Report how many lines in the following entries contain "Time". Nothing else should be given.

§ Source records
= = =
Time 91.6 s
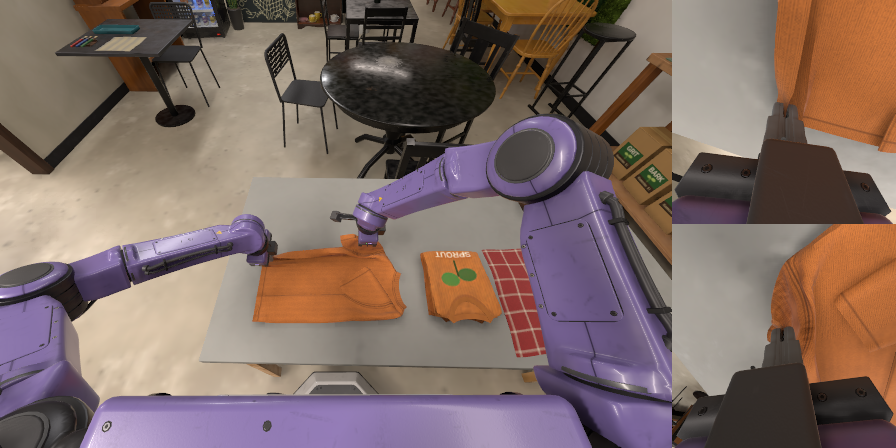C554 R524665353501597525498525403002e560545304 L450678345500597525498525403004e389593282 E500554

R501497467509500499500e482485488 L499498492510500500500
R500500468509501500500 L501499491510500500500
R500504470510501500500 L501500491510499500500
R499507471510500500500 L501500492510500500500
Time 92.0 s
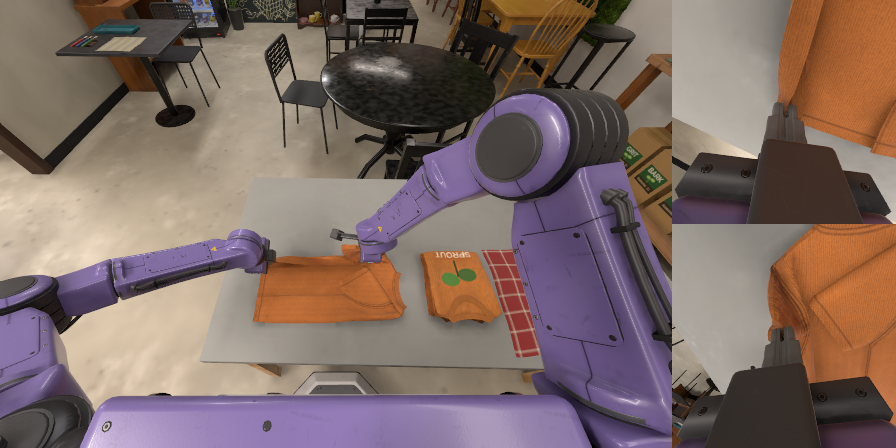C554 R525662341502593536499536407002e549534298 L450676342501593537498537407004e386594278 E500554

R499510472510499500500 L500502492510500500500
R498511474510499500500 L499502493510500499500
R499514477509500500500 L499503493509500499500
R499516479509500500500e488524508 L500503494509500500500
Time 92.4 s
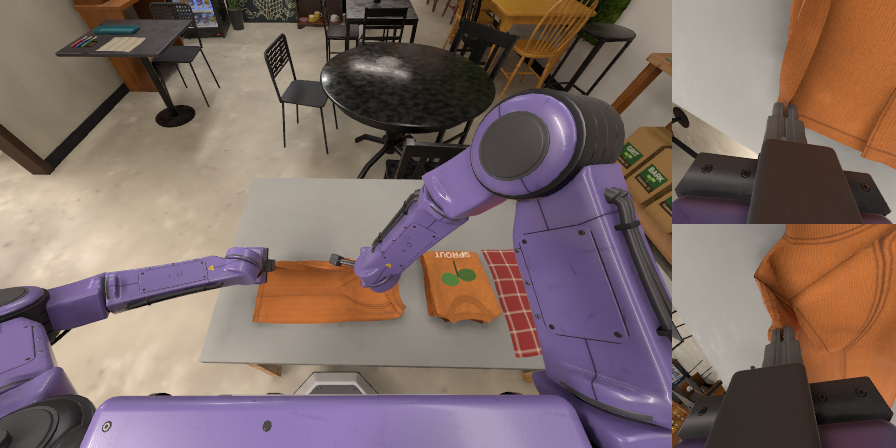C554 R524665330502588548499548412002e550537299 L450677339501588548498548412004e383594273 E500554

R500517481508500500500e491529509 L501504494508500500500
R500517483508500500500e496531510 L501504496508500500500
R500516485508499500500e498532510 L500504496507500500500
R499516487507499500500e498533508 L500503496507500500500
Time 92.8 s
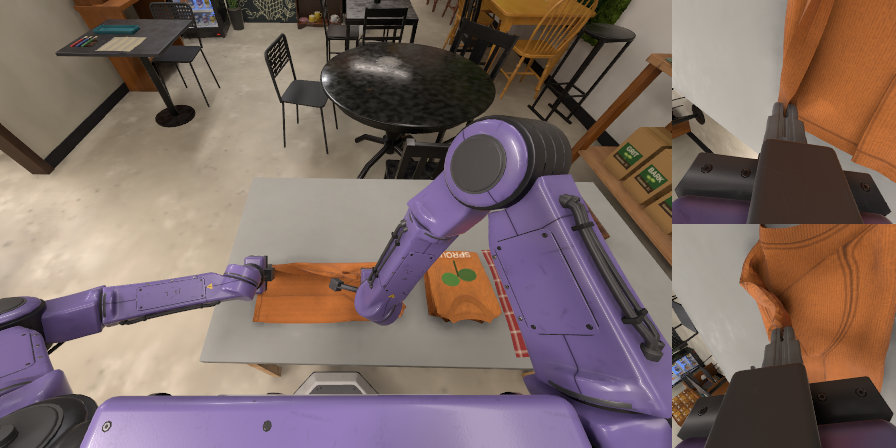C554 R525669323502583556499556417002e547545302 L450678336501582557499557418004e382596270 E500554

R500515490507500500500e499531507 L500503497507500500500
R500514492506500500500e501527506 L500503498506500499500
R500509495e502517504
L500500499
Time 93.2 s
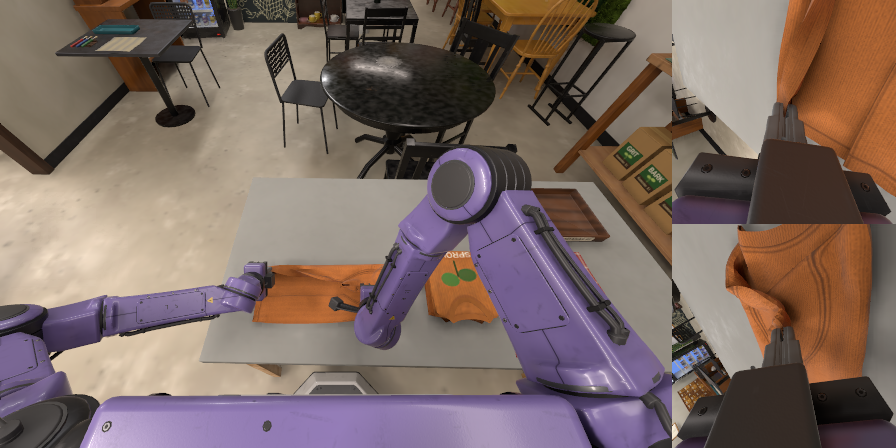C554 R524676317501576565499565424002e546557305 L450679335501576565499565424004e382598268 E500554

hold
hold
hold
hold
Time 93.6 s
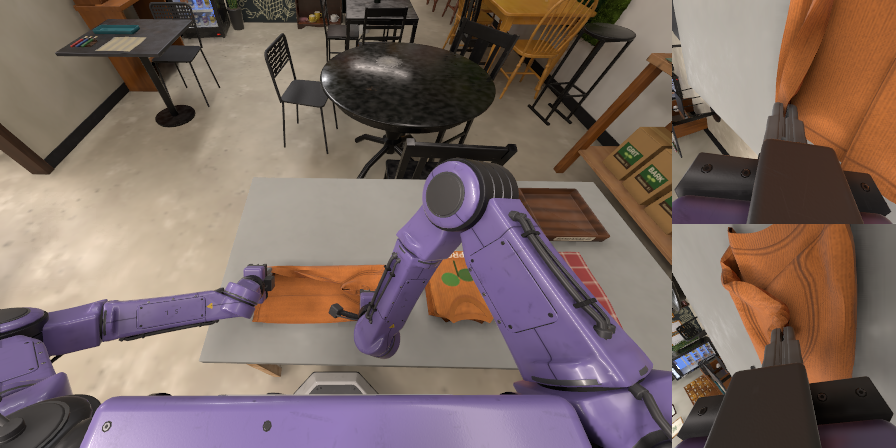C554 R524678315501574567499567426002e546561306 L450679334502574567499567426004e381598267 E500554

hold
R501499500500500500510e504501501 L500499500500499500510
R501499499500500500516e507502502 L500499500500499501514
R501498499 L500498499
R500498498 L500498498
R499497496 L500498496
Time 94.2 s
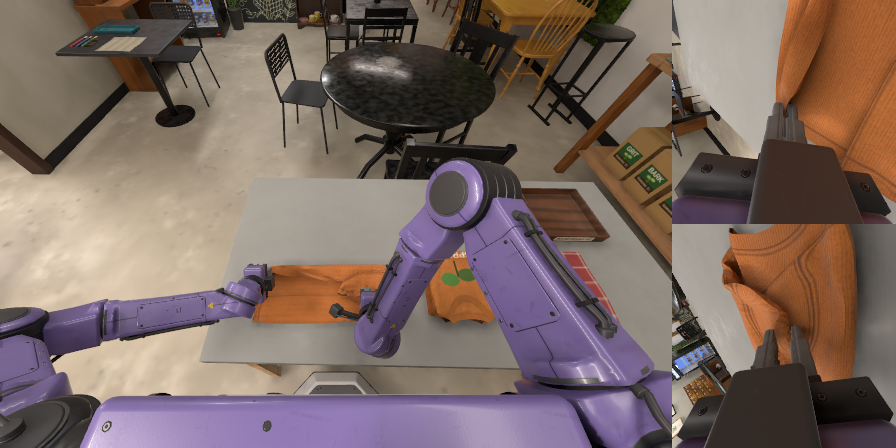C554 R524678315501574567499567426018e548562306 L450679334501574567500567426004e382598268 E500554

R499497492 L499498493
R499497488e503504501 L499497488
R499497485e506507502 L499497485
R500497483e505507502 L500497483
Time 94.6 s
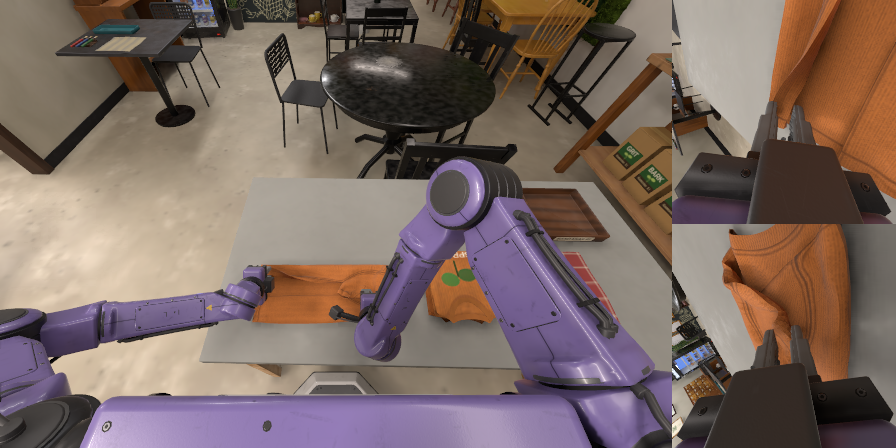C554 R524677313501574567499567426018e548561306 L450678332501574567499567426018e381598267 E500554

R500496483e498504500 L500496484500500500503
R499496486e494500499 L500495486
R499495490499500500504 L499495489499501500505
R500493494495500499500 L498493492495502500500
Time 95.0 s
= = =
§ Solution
9